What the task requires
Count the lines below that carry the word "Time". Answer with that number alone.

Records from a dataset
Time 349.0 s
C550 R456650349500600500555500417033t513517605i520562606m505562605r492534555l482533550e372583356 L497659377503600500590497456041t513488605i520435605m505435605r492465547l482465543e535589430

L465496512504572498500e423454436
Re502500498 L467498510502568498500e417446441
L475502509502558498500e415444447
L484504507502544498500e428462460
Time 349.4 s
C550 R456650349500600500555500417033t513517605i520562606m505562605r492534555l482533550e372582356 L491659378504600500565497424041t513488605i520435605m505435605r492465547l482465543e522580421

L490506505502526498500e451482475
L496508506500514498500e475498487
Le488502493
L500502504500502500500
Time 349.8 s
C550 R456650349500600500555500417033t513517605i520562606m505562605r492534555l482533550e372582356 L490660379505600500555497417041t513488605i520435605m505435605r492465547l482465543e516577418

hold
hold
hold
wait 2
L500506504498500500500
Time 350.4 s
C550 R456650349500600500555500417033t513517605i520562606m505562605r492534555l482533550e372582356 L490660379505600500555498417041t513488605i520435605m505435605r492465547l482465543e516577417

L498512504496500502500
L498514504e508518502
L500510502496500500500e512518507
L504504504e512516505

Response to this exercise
4